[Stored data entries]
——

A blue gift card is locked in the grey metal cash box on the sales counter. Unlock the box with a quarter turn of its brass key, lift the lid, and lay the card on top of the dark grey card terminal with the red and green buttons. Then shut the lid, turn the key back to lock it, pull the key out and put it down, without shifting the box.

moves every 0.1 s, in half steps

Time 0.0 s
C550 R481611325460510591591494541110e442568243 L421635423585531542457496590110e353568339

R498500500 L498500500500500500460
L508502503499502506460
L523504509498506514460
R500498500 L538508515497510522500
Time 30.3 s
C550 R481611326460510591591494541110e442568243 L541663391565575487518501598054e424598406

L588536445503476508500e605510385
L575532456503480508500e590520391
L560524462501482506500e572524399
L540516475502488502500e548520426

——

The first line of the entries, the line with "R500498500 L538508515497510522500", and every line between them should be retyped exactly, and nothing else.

A blue gift card is locked in the grey metal cash box on the sales counter. Unlock the box with a quarter turn of its brass key, lift the lid, and lay the card on top of the dark grey card terminal with the red and green buttons. Then shut the lid, turn the key back to lock it, pull the key out and put it down, without shifting the box.

moves every 0.1 s, in half steps

Time 0.0 s
C550 R481611325460510591591494541110e442568243 L421635423585531542457496590110e353568339

R498500500 L498500500500500500460
L508502503499502506460
L523504509498506514460
R500498500 L538508515497510522500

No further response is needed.